Case Presentation: A 33-year-old Japanese man, with no significant past medical history, presented to our hospital with a two-day history of fever, diarrhoea and diffuse maculopapular rash. Four weeks before, he had taken cefaclor, and NSAID after extraction of his teeth. One week before, he took levofloxacin for cough, nausea, diarrhea and right parotid gland enlargement. Two days prior to presentation, he started to have maculopapular rash in the bilateral arms, which expanded to whole body including face over the two days. Then, he was admitted. His vital signs on admission were temperature of 37.4°C, blood pressure of 87/45mmHg, heart rate of 120 beats/min, respiratory rate of 30 breaths/min, and oxygen saturation of 98% on room air. Erythematous macules and papules on the entire body with facial edema was noted. The Nikolsky sign was negative. Laboratory studies revealed white blood cell count of 40.4×103/μl with 10.5% eosinophils, as well as thrombocytopenia of 44×103/μL. No atypical lymphocytes were found. His blood chemistry test showed blood urea nitrogen of 74.9mg/dl, serum creatinine 6.76mg/dl, aspartate amino transaminase 1763U/ml, and alanine aminotransferase 2204U/ml. His blood cultures and urine cultures were negative. The Abdominal CT scan showed slight enlargement of periaortic lymph nodes. After admission, he developed oliguric azotemia and profound hypotension, requiring haemodialysis and norepinephrine. Based on rash, fever, eosinophilia and several organ involvement, drug reaction with eosinophilia and systemic symptoms syndrome (DRESS syndrome) was diagnosed. Prednisolone 60mg/day was started. His skin rash and multi-organ dysfunction as well as cardiogenic shock was resolved dramatically soon after initiation of prednisolone. He was discharged home. We successfully discontinued 9 weeks course of steroid.

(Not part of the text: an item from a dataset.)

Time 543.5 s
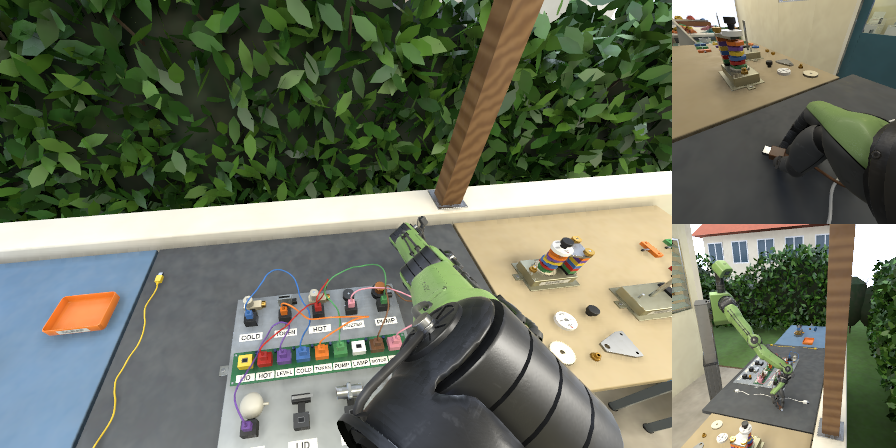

Discussion: We reported a case with fever, skin rash, eosinophilia, acute renal failure, liver dysfunction and cardiogenic shock due to myocarditis and pericardial effusion. According to the RegiSCAR scoring system, our patient was diagnosed as definite DRESS. We suspect NSAID or quinolone as a possible causative drug, which have been reported in previous case reports. Myocarditis due to DRESS is rare. Only 22 cases were reported. It could be fatal and under-recognized manifestation of DRESS, which may occur long after the onset. We should suspect of it and need to perform echocardiography in case of DRESS, especially when hemodynamically instability occurs. Early diagnosis and prompt withdrawal of the offending drug is essential. The use of corticosteroids is recommended for patients with visceral involvement.

Conclusions: We reported a case of definite DRESS syndrome complicated with severe myocarditis. Early recognition and prompt removal of the culprit agent and treatment of corticosteroid is important for this life threatening condition.